Nasza Loteria SR - pasek na kartach artykułów

Bydgoszczanie w święta wyruszają do Dakaru

(ak)
Poradzili sobie na piasku bydgoskiej "Sahary”, liczą, że uda się w Afryce. Od lewej: Marta, Michał i Grzegorz.
Poradzili sobie na piasku bydgoskiej "Sahary”, liczą, że uda się w Afryce. Od lewej: Marta, Michał i Grzegorz. Fot. Agata Kozicka
Boże Narodzenie? - No nie, nie żyjemy świętami. Wigilię na pewno spędzimy z rodziną, ale nie planujemy jej przygotowywać. Cały nasz czas wolny poświęcamy ostatnio na przygotowanie naszej wyprawy do Dakaru.

Zobacz

Więcej informacji z Bydgoszczy na stronie www.pomorska.pl/bydgoszcz

Mauretania

Mauretania

Islamska Republika Mauretańska

* Republika parlamentarna z prawem stanowiącym kombinację prawa islamskiego i francuskiego prawa cywilnego.

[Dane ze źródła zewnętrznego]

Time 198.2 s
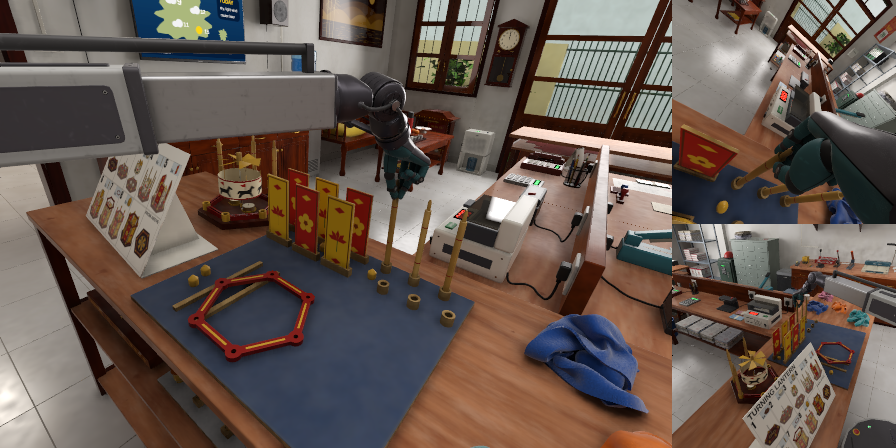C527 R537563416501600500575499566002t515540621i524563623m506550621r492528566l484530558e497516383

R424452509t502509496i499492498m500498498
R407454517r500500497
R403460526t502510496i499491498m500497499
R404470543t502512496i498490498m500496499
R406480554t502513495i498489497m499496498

* 99,84 proc. ludności stanowią wyznawcy islamu.

* W Mauretanii jest jedna linia kolejowa - magistrala węglowa z Zuwiratu do Nawazibu.

(na podst. Wikipedii)

O trójce głodnych przygód bydgoszczan pisaliśmy miesiąc temu. Chcą w trzy tygodnie pokonać trasę Bydgoszcz-Dakar 31-letnim, bananowym mercedesem 123 (popularnie zwanym beczką).

Marta (altowiolistka), Grzegorz (psycholog) i Michał (muzyk zespołu Upside Down) żyją już głównie zaplanowanym w szczegółach wyjazdem.

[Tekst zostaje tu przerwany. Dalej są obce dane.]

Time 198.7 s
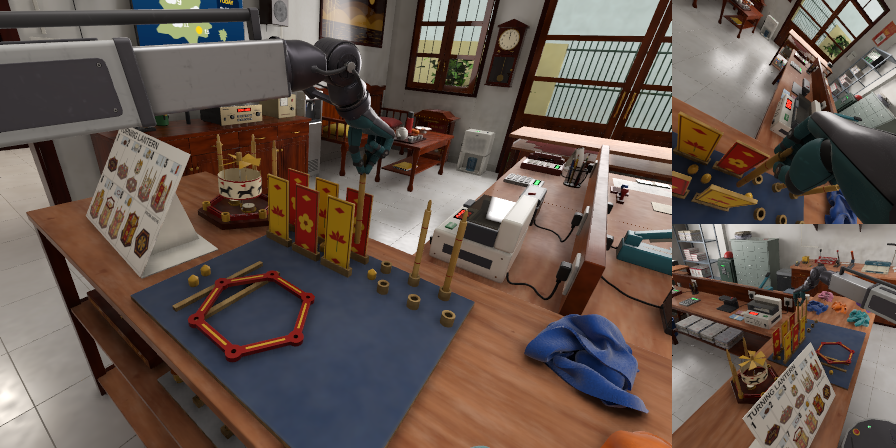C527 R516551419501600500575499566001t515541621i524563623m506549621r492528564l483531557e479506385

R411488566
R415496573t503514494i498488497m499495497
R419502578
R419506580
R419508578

Przypomnijmy: przed nimi 8,5 tys. kilometrów przez Europę, Maroko, Saharę Zachodnią, Mauretanię, Senegal (Dakar) do Gambii. Tam planują pożegnać się z mercedesem i wrócić do Polski samolotem.

Po artykule w "Pomorskiej"...

- Odezwali się do nas ludzie, którzy pokonali podobną trasę. Wiele cennych rad dostaliśmy od Łukasza Czapiewskiego z Kościerzyny. Dwa lata temu wybrał się z trzema kolegami do Afryki mercedesem 124. Doradzał, żeby nie jeździć nocą. Dwa auta chciały jego ekipę zepchnąć nocą z drogi, ale udało im się dotrzeć pod jednostkę wojskową, gdzie bezpiecznie przeczekali - relacjonuje Michał Lutrzykowski.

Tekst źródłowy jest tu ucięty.